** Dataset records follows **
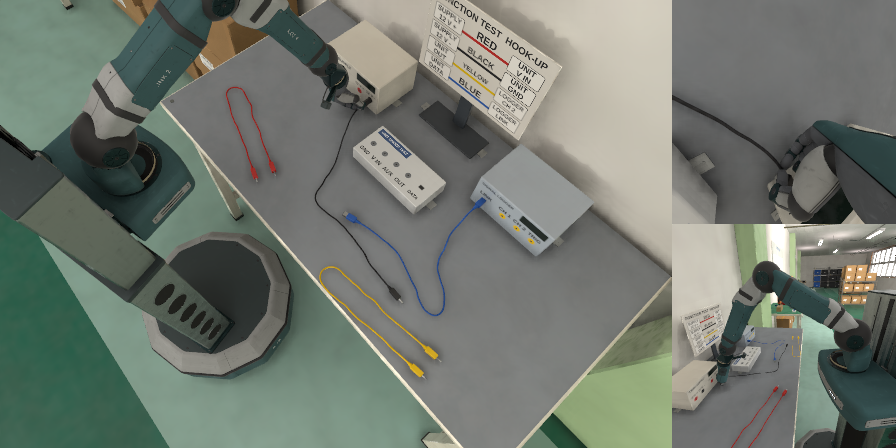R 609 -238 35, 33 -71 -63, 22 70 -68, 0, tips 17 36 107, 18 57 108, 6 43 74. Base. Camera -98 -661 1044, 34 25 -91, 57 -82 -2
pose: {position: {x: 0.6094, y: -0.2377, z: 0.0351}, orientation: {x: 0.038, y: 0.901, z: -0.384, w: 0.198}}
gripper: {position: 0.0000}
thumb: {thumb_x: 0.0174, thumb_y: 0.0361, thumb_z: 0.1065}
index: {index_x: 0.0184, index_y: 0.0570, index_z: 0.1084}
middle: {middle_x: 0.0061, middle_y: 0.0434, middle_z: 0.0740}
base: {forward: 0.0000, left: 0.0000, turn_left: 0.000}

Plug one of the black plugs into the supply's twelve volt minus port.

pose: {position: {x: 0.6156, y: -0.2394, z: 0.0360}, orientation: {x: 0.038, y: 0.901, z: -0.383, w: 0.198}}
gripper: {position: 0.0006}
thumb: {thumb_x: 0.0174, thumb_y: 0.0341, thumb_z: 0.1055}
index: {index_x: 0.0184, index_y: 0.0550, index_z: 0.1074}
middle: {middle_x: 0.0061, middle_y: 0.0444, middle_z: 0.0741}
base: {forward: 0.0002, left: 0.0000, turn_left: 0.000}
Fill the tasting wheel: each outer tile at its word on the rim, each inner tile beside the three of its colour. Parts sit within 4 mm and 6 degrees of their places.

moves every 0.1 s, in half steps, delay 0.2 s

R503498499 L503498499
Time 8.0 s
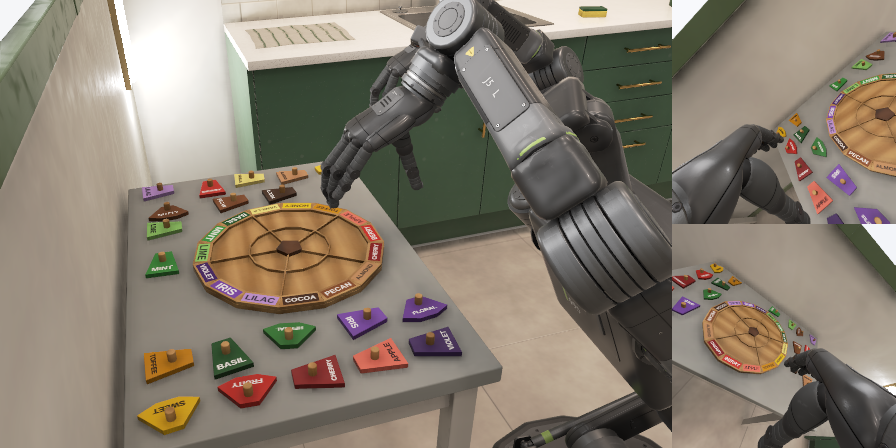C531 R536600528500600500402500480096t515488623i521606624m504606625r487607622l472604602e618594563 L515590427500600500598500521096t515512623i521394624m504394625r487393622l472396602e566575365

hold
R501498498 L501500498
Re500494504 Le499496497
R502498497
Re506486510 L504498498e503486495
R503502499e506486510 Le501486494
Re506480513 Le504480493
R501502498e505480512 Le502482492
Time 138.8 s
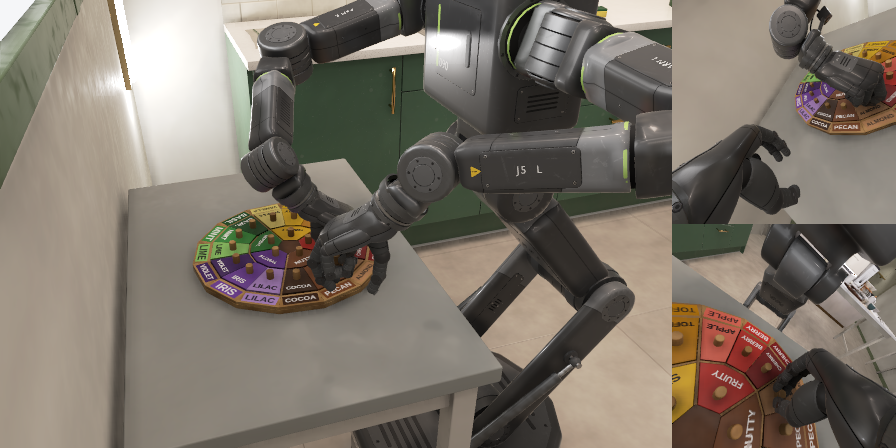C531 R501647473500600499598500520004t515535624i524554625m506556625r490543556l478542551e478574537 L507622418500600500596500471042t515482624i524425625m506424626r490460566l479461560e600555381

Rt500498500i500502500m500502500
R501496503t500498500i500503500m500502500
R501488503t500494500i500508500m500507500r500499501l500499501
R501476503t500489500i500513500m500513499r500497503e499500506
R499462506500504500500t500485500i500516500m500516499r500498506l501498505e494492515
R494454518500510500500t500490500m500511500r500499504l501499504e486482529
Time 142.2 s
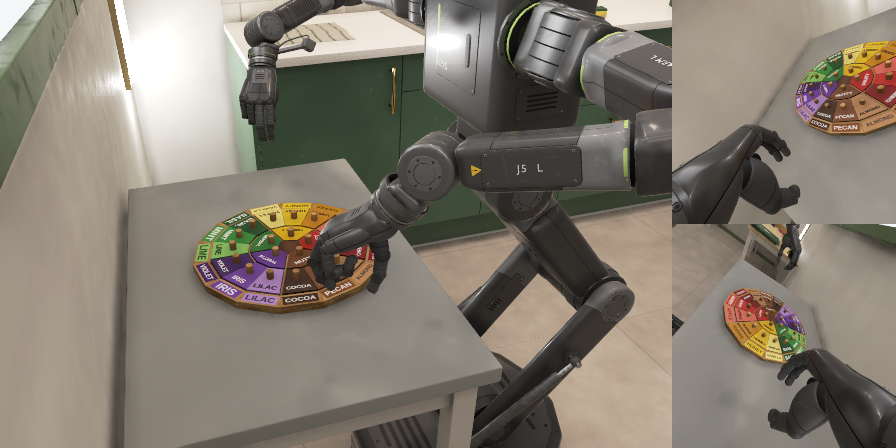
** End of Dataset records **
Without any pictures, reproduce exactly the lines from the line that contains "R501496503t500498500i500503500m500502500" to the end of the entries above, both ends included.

R501496503t500498500i500503500m500502500
R501488503t500494500i500508500m500507500r500499501l500499501
R501476503t500489500i500513500m500513499r500497503e499500506
R499462506500504500500t500485500i500516500m500516499r500498506l501498505e494492515
R494454518500510500500t500490500m500511500r500499504l501499504e486482529
Time 142.2 s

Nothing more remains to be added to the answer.